Je voudrais aborder rapidement les dispositions antibriseurs, M. le Président. Il y a un bout de chemin de fait et on le reconnaît, mais je veux porter à l'attention de tout le monde que c'est un secteur à la fois très délicat et très important. L'interprétation faite par les tribunaux de telles dispositions, c'est toujours une interprétation restrictive des interdictions, d'où l'importance des trous qui restent. On pense que, cette fois-ci, M. le Président, vu qu'on s'attaque à cette question, la commission devrait suggérer de faire des modifications qui complètent vraiment la vocation de ces dispositions, donc, boucher l'ensemble des trous qui restent.

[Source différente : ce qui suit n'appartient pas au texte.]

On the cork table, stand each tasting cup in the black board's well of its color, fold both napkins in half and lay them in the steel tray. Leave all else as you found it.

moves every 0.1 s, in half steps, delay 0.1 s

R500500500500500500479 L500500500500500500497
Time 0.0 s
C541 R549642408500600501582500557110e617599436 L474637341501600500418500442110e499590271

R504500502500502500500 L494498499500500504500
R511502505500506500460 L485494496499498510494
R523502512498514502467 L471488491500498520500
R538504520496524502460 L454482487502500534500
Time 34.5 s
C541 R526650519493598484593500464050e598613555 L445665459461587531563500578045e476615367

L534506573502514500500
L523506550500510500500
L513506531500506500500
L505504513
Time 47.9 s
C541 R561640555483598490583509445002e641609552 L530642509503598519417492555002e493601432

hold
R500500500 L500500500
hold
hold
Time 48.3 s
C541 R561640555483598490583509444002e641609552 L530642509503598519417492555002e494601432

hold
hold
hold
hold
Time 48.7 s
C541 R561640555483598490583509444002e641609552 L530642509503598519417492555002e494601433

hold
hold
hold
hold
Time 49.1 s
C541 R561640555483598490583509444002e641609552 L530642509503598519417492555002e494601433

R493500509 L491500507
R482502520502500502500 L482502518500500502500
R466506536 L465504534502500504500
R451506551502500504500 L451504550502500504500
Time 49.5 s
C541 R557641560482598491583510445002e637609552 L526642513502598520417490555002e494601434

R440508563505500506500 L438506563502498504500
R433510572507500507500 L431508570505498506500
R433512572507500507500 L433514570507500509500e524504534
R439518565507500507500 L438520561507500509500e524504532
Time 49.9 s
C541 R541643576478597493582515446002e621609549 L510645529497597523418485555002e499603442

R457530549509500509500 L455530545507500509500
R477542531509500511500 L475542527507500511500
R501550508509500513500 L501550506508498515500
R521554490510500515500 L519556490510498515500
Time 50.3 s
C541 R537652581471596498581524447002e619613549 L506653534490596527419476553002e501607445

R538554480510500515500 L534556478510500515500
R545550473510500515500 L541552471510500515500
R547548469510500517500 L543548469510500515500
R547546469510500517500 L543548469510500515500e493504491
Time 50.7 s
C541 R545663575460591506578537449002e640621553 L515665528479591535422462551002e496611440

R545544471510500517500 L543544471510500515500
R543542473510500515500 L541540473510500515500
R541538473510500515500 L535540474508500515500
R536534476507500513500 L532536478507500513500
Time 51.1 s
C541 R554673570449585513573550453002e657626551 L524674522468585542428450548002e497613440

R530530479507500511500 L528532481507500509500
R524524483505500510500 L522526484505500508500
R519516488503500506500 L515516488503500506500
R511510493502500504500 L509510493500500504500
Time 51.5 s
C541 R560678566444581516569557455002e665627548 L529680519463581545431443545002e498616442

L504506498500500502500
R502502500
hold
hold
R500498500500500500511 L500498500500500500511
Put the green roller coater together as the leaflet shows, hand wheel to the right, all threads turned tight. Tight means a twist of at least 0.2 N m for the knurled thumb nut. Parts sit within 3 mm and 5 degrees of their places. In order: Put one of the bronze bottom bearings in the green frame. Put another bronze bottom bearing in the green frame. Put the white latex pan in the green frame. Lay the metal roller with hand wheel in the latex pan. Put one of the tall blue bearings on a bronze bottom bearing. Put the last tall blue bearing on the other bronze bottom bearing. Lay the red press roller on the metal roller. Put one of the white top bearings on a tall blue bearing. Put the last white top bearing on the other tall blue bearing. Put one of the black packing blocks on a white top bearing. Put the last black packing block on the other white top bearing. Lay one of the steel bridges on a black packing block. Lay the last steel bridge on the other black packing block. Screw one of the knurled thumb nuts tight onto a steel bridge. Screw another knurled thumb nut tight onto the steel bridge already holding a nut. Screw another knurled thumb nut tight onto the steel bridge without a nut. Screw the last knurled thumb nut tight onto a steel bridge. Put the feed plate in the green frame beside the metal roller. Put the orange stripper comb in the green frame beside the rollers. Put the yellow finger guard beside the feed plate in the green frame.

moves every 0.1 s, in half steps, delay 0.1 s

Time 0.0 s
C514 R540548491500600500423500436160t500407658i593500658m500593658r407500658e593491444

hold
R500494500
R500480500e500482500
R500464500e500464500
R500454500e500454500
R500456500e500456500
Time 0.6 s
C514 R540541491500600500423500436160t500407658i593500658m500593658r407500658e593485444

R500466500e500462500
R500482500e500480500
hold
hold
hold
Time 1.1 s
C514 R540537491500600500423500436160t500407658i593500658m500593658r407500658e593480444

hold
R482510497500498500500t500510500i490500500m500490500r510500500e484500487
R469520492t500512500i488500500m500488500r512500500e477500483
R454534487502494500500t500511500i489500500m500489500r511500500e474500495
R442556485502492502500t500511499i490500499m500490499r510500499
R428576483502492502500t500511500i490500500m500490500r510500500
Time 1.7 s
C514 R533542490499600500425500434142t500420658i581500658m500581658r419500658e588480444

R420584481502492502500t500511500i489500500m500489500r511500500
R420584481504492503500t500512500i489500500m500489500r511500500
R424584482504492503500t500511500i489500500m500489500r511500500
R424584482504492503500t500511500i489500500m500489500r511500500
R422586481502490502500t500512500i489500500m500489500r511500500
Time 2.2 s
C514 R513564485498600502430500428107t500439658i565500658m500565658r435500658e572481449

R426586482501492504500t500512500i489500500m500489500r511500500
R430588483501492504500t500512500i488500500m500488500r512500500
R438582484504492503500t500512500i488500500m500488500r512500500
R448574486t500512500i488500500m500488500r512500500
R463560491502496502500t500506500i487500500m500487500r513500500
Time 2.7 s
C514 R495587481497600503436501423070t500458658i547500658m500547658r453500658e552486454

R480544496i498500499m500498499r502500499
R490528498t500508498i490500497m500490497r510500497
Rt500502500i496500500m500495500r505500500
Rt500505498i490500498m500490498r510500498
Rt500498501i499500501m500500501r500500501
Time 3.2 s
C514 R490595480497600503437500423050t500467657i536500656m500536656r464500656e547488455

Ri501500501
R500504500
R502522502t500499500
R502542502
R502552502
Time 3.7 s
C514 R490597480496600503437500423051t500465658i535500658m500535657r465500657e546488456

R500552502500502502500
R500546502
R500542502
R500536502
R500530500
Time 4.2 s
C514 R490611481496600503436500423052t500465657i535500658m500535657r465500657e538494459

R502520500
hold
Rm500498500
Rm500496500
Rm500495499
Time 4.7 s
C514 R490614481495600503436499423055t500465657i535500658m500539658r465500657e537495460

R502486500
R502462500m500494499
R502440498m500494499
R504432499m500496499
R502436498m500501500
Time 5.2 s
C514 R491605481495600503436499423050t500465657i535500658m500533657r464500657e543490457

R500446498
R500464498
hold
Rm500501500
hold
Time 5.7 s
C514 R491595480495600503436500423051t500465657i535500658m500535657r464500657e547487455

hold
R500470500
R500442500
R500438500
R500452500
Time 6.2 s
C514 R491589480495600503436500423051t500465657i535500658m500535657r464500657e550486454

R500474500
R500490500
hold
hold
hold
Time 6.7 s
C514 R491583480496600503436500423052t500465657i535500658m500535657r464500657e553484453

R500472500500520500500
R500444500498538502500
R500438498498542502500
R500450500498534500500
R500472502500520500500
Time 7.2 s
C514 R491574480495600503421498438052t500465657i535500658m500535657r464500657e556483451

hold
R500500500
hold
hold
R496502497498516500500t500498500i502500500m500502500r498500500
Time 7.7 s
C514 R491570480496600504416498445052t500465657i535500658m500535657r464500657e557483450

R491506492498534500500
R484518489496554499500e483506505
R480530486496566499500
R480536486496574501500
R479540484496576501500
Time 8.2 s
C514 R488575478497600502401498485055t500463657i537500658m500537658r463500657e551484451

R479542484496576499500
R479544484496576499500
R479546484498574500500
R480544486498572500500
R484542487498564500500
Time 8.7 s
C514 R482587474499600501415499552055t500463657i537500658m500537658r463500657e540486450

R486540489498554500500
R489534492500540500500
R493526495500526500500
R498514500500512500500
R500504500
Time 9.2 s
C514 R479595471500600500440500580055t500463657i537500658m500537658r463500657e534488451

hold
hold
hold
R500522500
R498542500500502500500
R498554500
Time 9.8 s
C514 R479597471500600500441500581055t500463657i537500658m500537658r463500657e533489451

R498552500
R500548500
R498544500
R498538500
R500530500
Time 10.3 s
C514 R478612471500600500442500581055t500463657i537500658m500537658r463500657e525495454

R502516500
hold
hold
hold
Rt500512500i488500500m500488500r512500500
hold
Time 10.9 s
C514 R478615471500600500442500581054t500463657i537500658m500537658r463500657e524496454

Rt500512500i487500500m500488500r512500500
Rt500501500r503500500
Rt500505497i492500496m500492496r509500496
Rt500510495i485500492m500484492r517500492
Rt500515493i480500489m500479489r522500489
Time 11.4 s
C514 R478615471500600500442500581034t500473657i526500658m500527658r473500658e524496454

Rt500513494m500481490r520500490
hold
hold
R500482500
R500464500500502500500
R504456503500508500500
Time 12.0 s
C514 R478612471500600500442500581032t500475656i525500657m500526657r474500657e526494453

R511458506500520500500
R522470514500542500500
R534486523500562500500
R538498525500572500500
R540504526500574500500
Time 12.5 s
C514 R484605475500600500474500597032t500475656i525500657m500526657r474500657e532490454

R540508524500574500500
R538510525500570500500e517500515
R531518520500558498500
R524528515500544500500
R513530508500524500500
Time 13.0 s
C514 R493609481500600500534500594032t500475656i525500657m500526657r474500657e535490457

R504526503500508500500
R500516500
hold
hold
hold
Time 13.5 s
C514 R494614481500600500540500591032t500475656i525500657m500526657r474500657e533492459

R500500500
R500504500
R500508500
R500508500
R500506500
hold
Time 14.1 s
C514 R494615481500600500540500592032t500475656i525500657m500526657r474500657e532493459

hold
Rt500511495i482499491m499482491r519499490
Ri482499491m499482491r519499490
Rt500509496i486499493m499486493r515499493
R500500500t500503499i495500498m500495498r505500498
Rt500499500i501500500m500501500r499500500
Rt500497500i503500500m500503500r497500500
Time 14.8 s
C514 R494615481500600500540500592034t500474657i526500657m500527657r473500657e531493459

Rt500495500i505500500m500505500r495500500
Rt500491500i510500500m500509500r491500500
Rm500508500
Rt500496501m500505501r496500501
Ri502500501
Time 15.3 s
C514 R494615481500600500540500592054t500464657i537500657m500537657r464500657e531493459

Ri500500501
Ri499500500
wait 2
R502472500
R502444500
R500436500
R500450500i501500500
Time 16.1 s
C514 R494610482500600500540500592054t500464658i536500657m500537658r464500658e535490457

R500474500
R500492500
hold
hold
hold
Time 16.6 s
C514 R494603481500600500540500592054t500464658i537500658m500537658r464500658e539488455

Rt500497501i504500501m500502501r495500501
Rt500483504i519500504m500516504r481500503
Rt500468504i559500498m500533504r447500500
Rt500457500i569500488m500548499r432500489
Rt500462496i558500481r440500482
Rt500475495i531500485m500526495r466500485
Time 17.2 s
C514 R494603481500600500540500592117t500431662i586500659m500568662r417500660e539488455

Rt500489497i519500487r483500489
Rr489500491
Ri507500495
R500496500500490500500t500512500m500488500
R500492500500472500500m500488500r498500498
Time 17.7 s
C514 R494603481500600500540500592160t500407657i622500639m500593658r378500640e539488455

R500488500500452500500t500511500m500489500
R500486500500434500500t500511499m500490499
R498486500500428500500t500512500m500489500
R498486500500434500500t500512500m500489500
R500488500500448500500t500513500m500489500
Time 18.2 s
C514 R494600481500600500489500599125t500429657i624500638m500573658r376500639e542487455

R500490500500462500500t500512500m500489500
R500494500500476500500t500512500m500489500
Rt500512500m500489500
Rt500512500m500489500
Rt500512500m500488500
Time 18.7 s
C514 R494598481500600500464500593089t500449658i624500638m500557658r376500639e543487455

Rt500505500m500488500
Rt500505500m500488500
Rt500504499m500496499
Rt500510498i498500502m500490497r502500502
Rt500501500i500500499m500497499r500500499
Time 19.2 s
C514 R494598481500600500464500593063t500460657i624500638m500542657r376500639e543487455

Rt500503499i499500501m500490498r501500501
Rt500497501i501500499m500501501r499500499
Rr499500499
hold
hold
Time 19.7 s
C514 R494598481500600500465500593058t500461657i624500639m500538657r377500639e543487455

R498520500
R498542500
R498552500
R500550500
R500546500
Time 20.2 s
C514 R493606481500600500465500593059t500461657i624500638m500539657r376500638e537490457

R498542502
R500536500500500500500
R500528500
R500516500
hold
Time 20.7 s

Quand on regarde cela, au paragraphe a, il nous semble qu'il reste encore la possibilité pour l'employeur de recourir à des gens qui sont ou bien vraiment des bénévoles, ou bien identifiés comme bénévoles, ou des personnes qui ne seraient pas directement embauchées par l'employeur. Un individu pourrait éventuellement servir d'intermédiaire puisqu'il ne serait pas une entreprise ou une personne morale. On pense

qu'il y aurait lieu d'introduire un nouveau paragraphe après le paragraphe a. Prenez note que, dans le texte, au milieu de la page 31, qui concerne le paragraphe a de l'article 109.1, la suggestion que nous avions indiquée doit être rayée. On pense que cela n'atteint pas l'objectif qu'on recherchait. Nous vous demandons d'introduire un nouveau paragraphe qui aurait pour effet d'interdire l'utilisation des personnes non rémunérées ou non directement rémunérées pour remplir les fonctions des salariés. Cela aurait pour effet de colmater une brèche importante.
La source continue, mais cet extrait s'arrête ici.